METHODS: In 21 postmenopausal women, we conducted a randomized, crossover, placebo-controlled study to compare the effects of transdermal versus oral ET on CRP and inflammatory cytokines. We measured CRP, interleukin (IL)-1-beta, IL-6, and tumor necrosis factor-alpha before and after eight weeks of transdermal estradiol (E2) (100 µg/day), oral conjugated estrogen (CEE) (0.625 mg/day), or placebo. Insulin-like growth factor-1 (IGF-1), a hepatic-derived anabolic peptide, was also measured.
RESULTS: Transdermal E2 had no effect on CRP or IGF-1 levels. In contrast, eight weeks of oral conjugated estrogens caused a more than twofold increase in CRP and a significant reduction in IGF-1 (p < 0.01) in the same women. The magnitude of increase in CRP was inversely correlated to the decrease in IGF-1 (r = 0.49, p = 0.008). Neither transdermal E2 nor oral CEE had any effects on the plasma concentrations of cytokines that promote CRP synthesis.

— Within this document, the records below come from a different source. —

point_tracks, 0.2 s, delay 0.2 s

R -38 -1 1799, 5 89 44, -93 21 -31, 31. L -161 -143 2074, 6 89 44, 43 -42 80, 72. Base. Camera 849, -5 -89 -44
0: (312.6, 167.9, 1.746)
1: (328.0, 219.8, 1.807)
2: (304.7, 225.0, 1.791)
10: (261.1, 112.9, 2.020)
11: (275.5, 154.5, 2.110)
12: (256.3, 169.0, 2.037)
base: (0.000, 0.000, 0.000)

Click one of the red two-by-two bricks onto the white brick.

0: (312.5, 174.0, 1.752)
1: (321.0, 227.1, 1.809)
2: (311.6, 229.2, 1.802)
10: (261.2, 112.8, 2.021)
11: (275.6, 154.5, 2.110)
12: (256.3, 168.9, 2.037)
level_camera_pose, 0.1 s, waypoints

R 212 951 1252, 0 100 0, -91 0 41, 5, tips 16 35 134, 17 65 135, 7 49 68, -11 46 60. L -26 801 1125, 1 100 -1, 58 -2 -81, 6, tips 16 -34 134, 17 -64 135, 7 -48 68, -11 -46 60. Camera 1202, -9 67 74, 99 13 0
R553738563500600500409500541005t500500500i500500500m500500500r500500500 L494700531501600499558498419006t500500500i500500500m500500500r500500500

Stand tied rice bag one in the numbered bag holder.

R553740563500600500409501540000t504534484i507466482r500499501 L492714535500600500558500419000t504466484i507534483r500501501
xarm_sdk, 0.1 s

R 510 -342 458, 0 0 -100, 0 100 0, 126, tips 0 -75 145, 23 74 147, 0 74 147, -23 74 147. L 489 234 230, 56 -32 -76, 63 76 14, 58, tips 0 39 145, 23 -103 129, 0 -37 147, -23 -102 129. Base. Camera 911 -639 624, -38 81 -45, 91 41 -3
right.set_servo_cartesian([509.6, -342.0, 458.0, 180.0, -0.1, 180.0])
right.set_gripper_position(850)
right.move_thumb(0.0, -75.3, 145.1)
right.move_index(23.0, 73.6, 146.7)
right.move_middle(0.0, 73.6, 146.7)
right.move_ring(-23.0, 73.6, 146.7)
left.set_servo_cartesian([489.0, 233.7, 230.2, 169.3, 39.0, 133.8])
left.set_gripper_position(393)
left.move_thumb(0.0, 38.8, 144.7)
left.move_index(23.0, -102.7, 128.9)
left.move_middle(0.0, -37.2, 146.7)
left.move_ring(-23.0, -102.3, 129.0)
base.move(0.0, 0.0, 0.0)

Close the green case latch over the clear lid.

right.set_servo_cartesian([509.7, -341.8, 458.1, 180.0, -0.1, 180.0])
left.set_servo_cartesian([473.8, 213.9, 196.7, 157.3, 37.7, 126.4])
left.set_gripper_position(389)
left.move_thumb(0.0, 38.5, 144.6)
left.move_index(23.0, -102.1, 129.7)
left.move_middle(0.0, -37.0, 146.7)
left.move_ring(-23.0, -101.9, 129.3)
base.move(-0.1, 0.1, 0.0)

CONCLUSIONS: In postmenopausal women, oral but not transdermal ET increased CRP by a first-pass hepatic effect. An increase in CRP levels is accompanied by a reduction in IGF-1, an anti-inflammatory growth factor. Because CRP is a powerful predictor of an adverse prognosis in otherwise healthy postmenopausal women, the route of administration may be an important consideration in minimizing the adverse effects of ET on cardiovascular outcomes.